Well I was still confused after reading these answers so I found a book "Cosmology and astrophysics through problems" by T Padmanabhan that finally answered the question in a (fairly) clear way.

Basically for a system with n degrees of freedom, you have $n$ Euler-Lagrange (E-L) equations. Since these equations are second order partial differential equations, to completely solve each equation (and thereby get an "equation of motion" or EOM) you need to specify two initial conditions, or 2 constants, per equation.

Thus for $n$ EOM you have $2n$ constants in total. Now each EOM is going to be written in terms of two variables - one position coordinate and the other a time derivative of position (speed). Call these, respectively, $q_i$ and $\dot {q_i}$ for the $i$th equation ($i$ going from 1 to $n$). Let the two constants per equation be $A_i$ and $B_i$.

Now apparently if the equations of motion ($n$ in total) are integrable, then you can write $q_i$ and $\dot{q_i}$ individually as functions of the initial conditions and time. So you have:

$$ q_i = q_i(t,A_i,B_i)\text{ and }\dot{q_i} = \dot{q_i}(t,A_i,B_i) $$

Then the book states that you can in principle invert these equations such that the constants are written in terms of $q_i$, $\dot{q_i}$ and $t$. That is,

$$ A_i = A_i(q_i,\dot{q_i},t)\text{ and }B_i = B_i(q_i,\dot{q_i},t) $$

So now we have $2n$ equations that each equal a constant or initial condition. But by definition an integral of motion is an equation that only depends on the initial conditions - it doesn't change with time. Since all of these $2n$ equations are equal to an initial condition, then you have $2n$ integrals of motion.

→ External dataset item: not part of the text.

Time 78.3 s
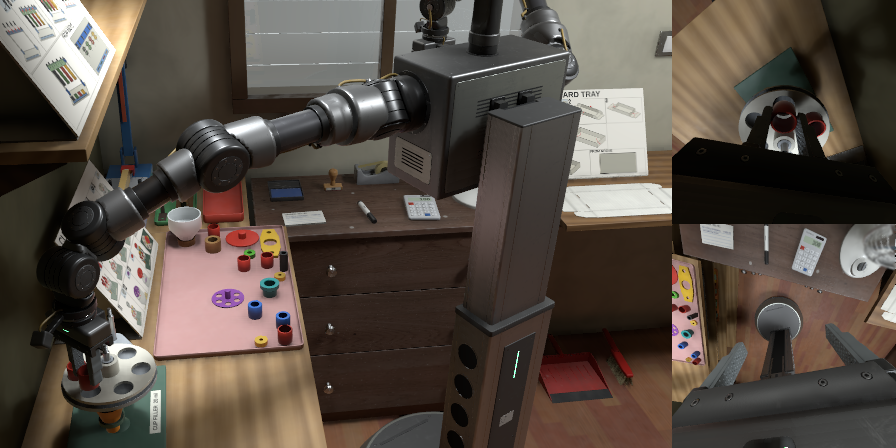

But one of those constants can actually be discarded, which will be $t_0$, the initial time, which is chosen arbitrarily. It is assumed that all integrals of motion are time-independent, so therefore this integral of motion doesn't contribute anything to the overall system - i.e. $t_0$ provides no new information. Thus we can remove one of the constants.

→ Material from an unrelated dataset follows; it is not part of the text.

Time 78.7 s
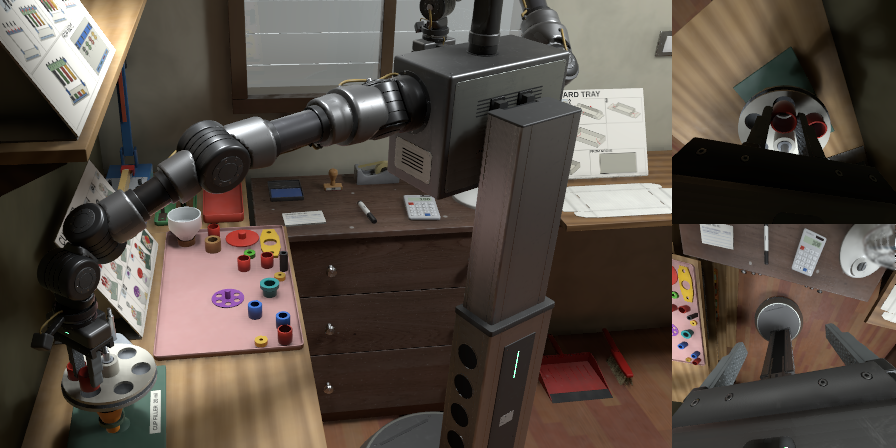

So you have $2n-1$ constants (or integrals of motion) left over. I know that in this proof a lot of assumptions were made, to be honest it doesn't seem very rigorous to me to continuously say "in principle", or to say "there will always be a $t_0$" (that isn't obvious to me either). I wish it were more explicitly proven but this is the best I could find. I wish physics was more like math :(. At least I know there is a clear, rigorous answer even if its difficult to understand.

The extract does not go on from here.